When is the mode of a stochastic process a better statistic than the mean?

Question

This is a soft question.

I've been interested in Onsager-Machlup theory recently. Essentially, the Onsager-Machlup function serves the role of a density but it can exist on non locally compact spaces.

Given a measure $\mu$ on metric space $(X,d)$, if there is a function $F$ on $X$ for which

$$\lim_{\varepsilon\to 0}\frac{\mu(B_\varepsilon(z_2))}{\mu(B_\varepsilon(z_1))}=\exp\left(F(z_2)-F(z_1)\right)$$

(and the limit always exists) then $F$ is called the Onsager-Machlup function for $\mu$. The minimizers of $F$ are often called the modes of $\mu$.

When considering a probability measure of some space of paths, if the minimizer exists then it is referred to as the "mode" of the stochastic process whose law is that measure.

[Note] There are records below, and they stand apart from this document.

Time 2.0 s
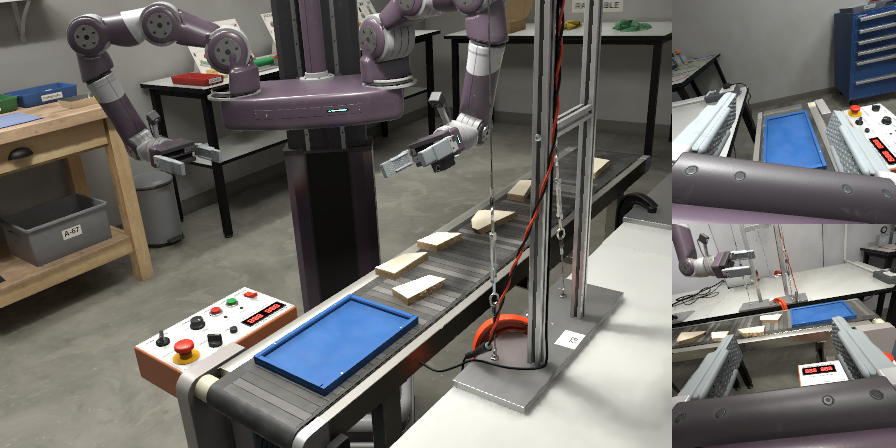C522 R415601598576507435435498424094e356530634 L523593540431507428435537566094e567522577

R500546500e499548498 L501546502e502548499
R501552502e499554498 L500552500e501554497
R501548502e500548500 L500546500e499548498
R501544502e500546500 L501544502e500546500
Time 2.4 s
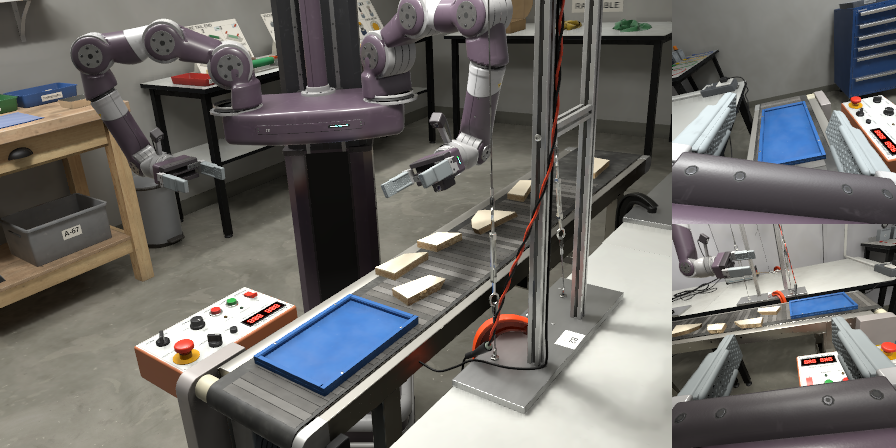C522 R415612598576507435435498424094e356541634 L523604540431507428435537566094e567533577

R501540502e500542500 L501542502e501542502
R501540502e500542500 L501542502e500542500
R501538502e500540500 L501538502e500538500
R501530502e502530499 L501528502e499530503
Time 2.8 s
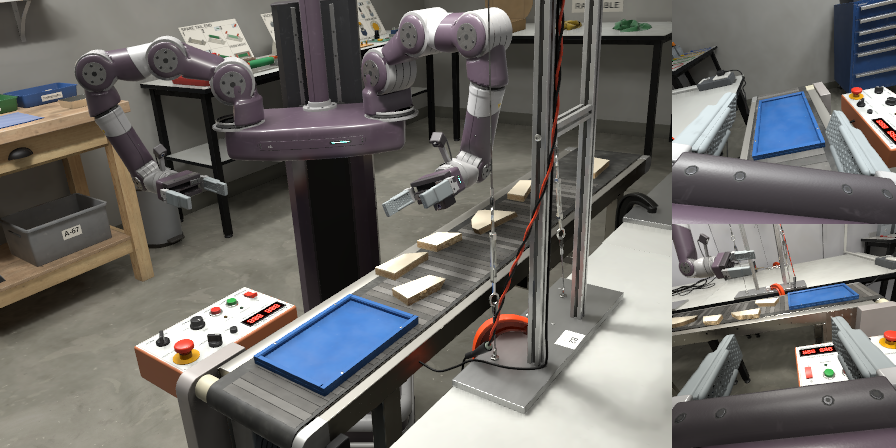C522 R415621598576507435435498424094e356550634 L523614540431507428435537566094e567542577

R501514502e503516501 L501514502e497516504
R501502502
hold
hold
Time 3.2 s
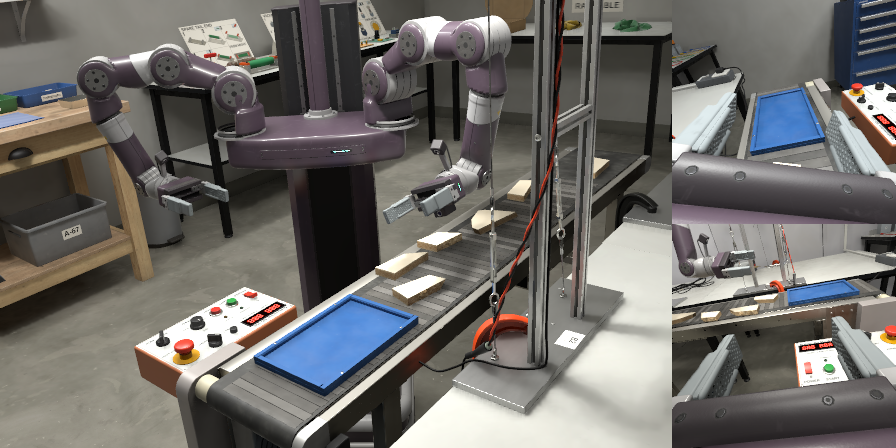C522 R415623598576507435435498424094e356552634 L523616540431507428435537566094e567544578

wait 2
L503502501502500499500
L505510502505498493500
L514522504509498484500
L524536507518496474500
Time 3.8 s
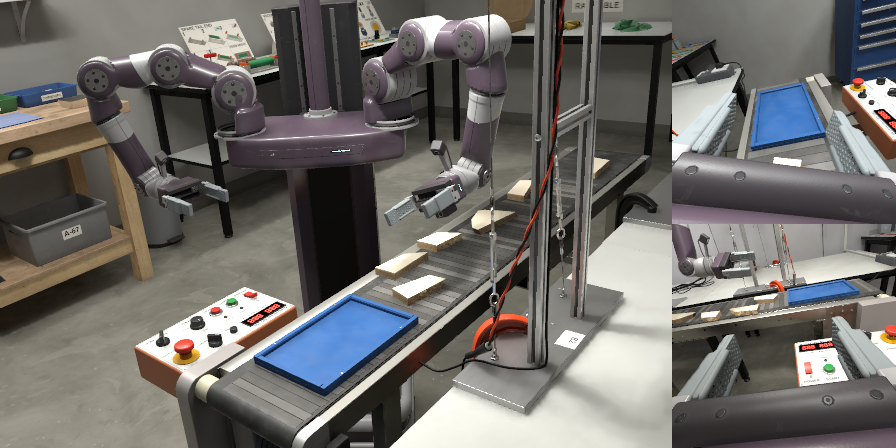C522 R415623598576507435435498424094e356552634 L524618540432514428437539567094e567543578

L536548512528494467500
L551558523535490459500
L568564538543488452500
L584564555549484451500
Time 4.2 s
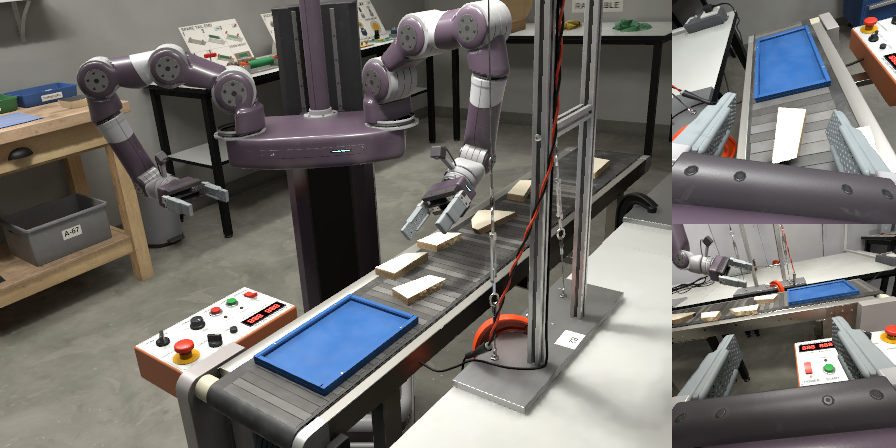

I have a bit of a soft question -

When does the mode of a stochastic process capture its behavior better than its mean?

Answer 1

A "mode" of the Onsager-Machlup action functional identifies a locally most probable transition pathway between metastable states. If there is a single minimizer then mode and mean will be equally informative, but there may well be multiple local minima of the action functional, and then the mean does not tell you which are the relevant transition pathways.